Sull’etica le Big Tech hanno dato un pessimo esempio, ma con l’Intelligenza Artificiale la spinta può venire dai DPO

Con l’irruzione dell’Intelligenza Artificiale nelle nostre vite, oltre alle straordinarie opportunità che essa può portare, crescono però anche le preoccupazioni per le conseguenze negative che possono derivarne da un uso sconsiderato, e uno degli scopi del nuovo Regolamento sull’Intelligenza Artificiale (AI Act) è proprio quello di arginare i rischi sulla sicurezza delle persone e preservare il rispetto dei loro diritti fondamentali.

Tuttavia, una legge non può risolvere da sola tutti i problemi se non viene diffusamente rispettata da chi è tenuto a farlo.

Anche se l’Artificial Intelligence Act rappresenta un grande passo avanti, e si tratta di un regolamento ben concepito che segue un approccio basato sul rischio come era già avvenuto per il GDPR, d’altra parte tutta la comunità degli addetti ai lavori e del mondo delle istituzioni sta richiamando adesso ulteriore attenzione sul tema dell’etica, valore di cui si ravvisa estrema necessità anche sulla base di pregi e limiti emersi negli 6 scorsi anni di esperienza da quando è diventato pienamente applicabile il Regolamento europeo sulla protezione dei dati personali.

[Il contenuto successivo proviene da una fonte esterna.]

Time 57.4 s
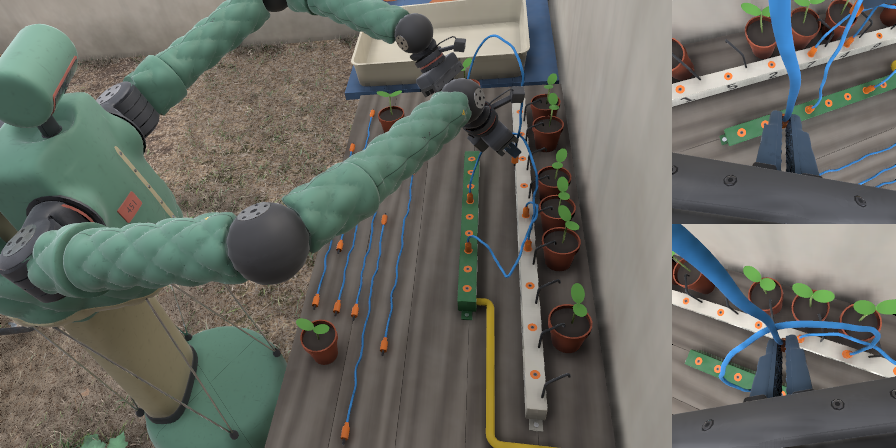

Ad esempio, le maxi sanzioni fino a 20 milioni di euro o fino al 4% del fatturato annuo dei trasgressori che all’epoca sembravano spaventare le aziende, non hanno poi sortito l’auspicato effetto deterrente nei confronti delle Big Tech, alle quali sono state inflitte buona parte dei quasi 5 miliardi di euro di multe complessivamente comminate dalle autorità di controllo dal 2018 ad oggi. È difficile pensare che le sanzioni dell’AI Act saranno più efficaci solo perché prevedono un tetto ancora più elevato che potrà arrivare al 7% del fatturato, come forse cambierebbe poco anche se fossero portate al 10%.

Infatti, i colossi tecnologici che in questi anni sono stati colpiti dalle sanzioni milionarie del GDPR non hanno mai dimostrato di interessarsi concretamente della privacy degli utenti, ma semplicemente si sono limitati a pagare sistematicamente dazio per poi continuare impavidi nel loro business basato sui dati, come quando si pesca un cartoncino degli “imprevisti” nel gioco del Monopoly, dove per uscire di prigione basta pagare una modesta cauzione. E se è vero che “errare è umano, ma perseverare è diabolico”, ad ogni bacchettata dei garanti, spesso le Big Tech non hanno fatto altro che inventarsi qualche nuovo accattivante spot sul loro presunto accresciuto rispetto della privacy, oppure hanno aggirato l’ostacolo inventandosi nuove strategie ed espedienti come i dark pattern, appositamente studiati per ingenerare confusione negli utenti allo scopo di carpire consensi involontari e per non permettere loro di avere il reale controllo sui propri dati.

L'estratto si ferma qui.